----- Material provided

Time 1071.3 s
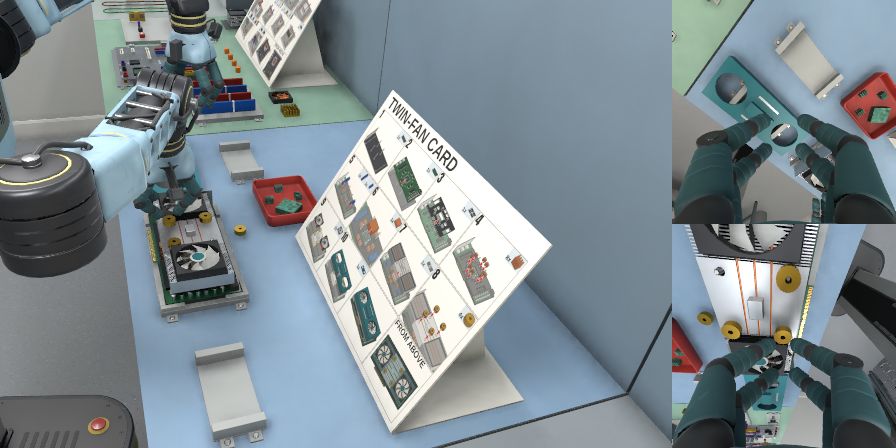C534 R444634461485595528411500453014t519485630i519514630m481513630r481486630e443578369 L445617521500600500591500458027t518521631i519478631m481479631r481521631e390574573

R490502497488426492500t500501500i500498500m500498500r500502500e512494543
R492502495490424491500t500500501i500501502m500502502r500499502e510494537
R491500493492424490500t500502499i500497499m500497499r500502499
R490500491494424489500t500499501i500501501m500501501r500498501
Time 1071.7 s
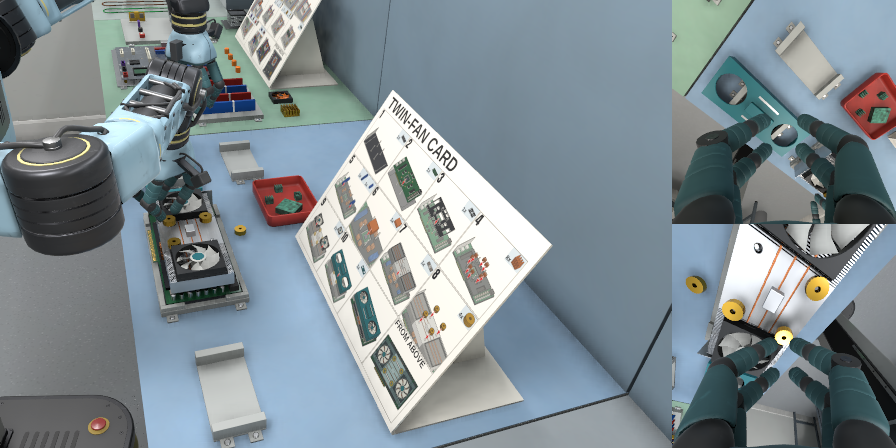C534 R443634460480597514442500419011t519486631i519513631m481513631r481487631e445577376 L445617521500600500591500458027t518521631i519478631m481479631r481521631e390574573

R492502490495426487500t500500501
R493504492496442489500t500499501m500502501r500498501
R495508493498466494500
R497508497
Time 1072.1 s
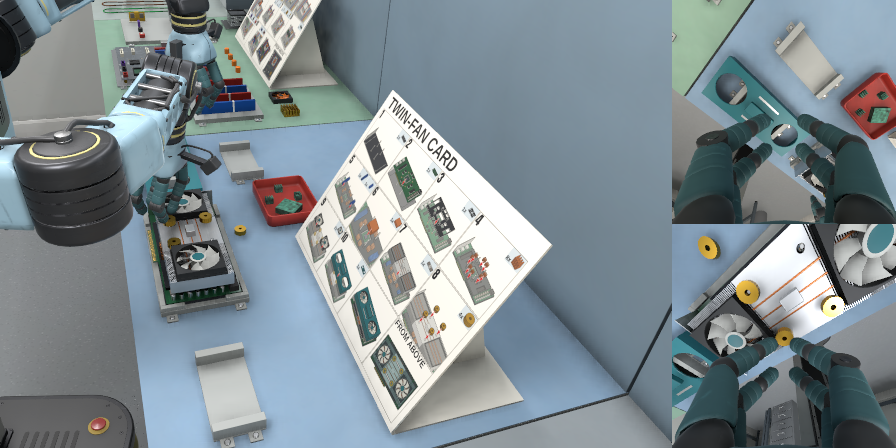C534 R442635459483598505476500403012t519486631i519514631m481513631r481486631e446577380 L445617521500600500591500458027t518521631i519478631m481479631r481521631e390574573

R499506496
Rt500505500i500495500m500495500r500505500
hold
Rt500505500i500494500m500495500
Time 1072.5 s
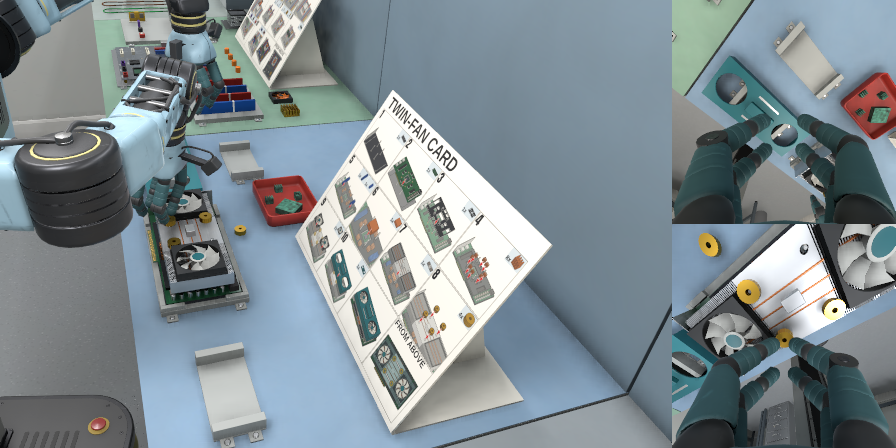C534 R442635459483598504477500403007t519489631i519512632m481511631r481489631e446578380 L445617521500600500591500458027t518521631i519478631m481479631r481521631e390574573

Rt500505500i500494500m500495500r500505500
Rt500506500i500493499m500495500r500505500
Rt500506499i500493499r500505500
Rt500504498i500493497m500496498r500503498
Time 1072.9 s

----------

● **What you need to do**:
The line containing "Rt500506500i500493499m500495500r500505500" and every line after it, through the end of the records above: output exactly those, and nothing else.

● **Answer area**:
Rt500506500i500493499m500495500r500505500
Rt500506499i500493499r500505500
Rt500504498i500493497m500496498r500503498
Time 1072.9 s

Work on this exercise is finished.